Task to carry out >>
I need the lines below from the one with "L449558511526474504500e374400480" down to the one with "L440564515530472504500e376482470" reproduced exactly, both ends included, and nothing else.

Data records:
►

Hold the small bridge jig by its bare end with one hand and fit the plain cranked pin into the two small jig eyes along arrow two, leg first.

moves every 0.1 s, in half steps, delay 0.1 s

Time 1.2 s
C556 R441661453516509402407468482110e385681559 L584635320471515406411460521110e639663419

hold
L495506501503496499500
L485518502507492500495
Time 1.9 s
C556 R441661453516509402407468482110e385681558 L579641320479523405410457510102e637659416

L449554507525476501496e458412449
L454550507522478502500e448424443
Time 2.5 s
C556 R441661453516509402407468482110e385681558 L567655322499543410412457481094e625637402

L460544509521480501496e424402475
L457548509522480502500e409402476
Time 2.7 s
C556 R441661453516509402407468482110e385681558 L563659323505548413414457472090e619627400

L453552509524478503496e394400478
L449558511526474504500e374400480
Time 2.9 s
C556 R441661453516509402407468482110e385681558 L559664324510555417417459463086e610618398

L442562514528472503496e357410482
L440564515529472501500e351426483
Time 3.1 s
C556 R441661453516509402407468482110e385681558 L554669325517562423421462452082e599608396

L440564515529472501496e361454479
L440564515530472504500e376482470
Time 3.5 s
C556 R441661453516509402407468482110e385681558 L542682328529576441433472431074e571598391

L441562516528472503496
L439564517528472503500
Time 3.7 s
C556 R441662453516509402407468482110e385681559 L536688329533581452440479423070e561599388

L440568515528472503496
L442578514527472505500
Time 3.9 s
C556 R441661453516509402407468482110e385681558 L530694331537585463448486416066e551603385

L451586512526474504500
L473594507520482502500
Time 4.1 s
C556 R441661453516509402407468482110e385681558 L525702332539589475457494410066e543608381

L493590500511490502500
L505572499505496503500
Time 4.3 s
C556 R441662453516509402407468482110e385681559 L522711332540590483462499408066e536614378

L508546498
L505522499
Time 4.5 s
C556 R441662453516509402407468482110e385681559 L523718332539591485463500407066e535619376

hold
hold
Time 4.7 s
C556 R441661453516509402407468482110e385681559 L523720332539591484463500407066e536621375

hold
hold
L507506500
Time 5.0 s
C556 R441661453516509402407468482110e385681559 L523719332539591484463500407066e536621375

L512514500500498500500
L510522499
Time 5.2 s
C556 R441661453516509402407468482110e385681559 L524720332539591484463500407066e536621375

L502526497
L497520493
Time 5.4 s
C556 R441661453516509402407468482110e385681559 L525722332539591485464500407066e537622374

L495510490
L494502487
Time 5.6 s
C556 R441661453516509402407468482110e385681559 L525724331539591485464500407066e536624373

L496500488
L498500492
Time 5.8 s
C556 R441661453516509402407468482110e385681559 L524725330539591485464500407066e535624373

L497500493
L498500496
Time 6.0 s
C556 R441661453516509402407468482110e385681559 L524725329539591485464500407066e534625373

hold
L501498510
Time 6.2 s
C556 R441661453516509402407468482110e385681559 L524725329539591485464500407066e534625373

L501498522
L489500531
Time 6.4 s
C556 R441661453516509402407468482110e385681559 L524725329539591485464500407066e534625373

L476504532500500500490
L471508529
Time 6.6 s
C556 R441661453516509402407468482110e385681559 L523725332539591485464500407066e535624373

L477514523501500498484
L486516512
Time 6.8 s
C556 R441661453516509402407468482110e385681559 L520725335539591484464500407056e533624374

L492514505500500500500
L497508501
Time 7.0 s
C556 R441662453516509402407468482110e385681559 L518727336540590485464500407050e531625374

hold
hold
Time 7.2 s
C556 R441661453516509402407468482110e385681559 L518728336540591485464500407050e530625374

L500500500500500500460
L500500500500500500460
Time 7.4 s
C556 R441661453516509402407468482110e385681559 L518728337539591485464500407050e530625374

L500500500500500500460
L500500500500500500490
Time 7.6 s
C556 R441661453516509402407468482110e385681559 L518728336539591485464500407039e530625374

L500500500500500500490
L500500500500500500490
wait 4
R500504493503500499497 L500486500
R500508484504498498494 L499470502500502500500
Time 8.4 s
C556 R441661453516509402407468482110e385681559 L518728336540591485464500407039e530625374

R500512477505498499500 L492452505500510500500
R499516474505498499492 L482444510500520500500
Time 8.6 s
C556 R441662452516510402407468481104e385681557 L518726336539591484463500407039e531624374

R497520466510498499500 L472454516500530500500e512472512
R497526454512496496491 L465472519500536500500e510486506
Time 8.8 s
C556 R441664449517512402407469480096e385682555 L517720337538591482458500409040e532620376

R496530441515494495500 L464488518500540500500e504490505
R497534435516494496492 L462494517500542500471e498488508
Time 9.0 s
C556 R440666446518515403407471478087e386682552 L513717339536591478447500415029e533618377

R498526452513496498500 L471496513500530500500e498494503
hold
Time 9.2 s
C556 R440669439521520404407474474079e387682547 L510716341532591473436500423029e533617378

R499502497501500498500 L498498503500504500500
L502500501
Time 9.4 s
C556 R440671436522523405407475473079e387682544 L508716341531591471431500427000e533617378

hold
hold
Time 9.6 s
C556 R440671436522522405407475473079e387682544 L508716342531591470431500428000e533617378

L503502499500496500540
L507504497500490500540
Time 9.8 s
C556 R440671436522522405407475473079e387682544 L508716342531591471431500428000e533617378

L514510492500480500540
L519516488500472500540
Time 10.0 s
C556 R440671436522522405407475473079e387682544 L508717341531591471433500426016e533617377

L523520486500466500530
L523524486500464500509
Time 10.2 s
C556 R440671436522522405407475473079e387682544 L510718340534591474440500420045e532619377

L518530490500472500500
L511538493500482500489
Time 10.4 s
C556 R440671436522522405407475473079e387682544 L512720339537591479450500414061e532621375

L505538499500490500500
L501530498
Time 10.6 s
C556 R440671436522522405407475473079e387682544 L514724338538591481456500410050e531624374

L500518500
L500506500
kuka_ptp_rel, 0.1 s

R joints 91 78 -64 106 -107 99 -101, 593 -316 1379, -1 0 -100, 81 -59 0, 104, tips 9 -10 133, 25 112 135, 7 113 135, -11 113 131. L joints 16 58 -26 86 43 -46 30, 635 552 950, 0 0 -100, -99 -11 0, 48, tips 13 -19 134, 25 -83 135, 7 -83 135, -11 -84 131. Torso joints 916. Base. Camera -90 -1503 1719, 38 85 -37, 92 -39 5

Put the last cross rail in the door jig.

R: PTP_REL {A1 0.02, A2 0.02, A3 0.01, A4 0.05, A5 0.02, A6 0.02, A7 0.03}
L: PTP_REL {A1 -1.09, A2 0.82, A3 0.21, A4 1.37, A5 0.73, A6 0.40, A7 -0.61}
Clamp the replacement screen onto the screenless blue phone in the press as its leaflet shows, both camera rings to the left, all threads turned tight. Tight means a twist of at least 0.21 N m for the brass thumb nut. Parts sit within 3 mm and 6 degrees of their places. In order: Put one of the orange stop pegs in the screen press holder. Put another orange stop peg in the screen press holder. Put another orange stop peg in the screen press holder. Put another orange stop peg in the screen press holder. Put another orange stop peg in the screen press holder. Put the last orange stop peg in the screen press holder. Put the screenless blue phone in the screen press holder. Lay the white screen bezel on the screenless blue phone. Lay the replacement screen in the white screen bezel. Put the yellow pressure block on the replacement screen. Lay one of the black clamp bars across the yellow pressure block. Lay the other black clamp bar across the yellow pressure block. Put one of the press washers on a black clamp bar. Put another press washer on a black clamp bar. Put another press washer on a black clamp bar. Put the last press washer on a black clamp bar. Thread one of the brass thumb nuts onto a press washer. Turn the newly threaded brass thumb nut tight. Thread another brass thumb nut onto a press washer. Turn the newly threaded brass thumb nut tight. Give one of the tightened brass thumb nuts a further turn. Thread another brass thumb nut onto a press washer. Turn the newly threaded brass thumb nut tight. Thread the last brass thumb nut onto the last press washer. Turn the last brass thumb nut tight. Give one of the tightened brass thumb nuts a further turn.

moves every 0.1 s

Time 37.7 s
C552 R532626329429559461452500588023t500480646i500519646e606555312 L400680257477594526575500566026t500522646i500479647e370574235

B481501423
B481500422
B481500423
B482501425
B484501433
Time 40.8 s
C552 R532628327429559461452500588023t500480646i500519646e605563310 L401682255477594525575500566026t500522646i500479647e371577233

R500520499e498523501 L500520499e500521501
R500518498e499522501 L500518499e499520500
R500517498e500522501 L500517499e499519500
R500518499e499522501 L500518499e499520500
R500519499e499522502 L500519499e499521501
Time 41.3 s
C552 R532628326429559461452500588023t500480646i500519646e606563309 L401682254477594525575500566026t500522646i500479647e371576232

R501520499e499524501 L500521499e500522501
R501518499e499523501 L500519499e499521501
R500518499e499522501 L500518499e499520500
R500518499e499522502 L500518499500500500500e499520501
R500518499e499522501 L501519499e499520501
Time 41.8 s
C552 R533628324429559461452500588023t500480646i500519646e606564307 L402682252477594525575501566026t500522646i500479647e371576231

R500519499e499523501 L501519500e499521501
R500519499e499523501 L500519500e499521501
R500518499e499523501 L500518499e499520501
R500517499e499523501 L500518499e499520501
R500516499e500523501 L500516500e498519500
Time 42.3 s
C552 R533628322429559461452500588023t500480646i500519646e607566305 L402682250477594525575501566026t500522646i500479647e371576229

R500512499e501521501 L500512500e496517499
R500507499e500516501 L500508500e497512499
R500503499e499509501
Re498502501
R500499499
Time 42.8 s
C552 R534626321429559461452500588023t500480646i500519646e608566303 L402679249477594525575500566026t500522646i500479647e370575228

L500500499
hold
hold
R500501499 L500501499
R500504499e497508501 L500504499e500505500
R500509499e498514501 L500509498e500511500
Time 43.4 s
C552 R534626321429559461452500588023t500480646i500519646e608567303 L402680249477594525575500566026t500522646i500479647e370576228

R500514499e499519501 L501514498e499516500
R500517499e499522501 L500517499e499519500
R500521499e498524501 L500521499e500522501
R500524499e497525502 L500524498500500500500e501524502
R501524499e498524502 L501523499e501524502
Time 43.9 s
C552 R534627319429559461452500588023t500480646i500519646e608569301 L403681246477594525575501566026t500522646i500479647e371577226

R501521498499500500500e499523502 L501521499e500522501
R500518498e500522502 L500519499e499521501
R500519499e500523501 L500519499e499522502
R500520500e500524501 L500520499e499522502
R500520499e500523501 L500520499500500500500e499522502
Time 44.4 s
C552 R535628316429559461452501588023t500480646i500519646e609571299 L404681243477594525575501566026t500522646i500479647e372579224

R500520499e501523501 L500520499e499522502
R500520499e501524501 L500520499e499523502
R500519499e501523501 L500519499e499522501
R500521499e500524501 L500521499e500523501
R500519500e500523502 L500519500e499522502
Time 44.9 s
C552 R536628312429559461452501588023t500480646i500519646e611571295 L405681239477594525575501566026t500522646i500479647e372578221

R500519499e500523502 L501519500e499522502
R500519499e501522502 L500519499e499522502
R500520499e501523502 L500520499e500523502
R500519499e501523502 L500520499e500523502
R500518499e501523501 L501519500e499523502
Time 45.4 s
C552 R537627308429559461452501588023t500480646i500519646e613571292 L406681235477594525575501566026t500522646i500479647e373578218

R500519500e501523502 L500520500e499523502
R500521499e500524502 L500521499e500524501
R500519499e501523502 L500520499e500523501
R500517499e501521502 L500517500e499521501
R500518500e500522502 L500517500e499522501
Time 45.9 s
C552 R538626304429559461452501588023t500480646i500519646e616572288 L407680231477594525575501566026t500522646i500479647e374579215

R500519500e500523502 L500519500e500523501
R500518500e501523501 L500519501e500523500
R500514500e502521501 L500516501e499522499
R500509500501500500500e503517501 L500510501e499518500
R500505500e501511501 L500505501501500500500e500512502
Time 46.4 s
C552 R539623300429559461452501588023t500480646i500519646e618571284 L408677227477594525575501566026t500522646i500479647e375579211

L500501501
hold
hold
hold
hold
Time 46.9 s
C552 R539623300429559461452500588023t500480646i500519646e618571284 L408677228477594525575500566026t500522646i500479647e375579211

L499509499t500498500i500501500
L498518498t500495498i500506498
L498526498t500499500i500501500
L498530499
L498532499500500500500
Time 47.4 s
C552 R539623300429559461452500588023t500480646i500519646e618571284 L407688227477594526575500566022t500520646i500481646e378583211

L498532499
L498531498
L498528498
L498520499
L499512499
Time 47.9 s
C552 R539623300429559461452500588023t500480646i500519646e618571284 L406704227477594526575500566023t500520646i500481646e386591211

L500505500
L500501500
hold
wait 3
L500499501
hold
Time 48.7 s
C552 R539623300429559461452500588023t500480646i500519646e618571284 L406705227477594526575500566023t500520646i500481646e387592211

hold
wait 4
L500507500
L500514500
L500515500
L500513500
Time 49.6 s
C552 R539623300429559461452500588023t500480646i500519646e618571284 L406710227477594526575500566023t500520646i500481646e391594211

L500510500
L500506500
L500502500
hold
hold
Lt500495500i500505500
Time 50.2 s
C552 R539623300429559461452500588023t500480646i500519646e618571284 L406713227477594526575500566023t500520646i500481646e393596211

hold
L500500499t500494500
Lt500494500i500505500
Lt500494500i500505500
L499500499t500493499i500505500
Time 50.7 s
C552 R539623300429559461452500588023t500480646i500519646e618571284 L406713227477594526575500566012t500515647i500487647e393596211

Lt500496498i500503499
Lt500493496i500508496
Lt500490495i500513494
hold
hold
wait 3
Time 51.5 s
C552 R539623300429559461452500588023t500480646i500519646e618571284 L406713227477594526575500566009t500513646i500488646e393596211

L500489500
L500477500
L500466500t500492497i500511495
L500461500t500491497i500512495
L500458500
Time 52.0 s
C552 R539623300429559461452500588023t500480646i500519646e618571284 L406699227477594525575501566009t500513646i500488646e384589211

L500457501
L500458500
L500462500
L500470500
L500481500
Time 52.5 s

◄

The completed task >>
L449558511526474504500e374400480
Time 2.9 s
C556 R441661453516509402407468482110e385681558 L559664324510555417417459463086e610618398

L442562514528472503496e357410482
L440564515529472501500e351426483
Time 3.1 s
C556 R441661453516509402407468482110e385681558 L554669325517562423421462452082e599608396

L440564515529472501496e361454479
L440564515530472504500e376482470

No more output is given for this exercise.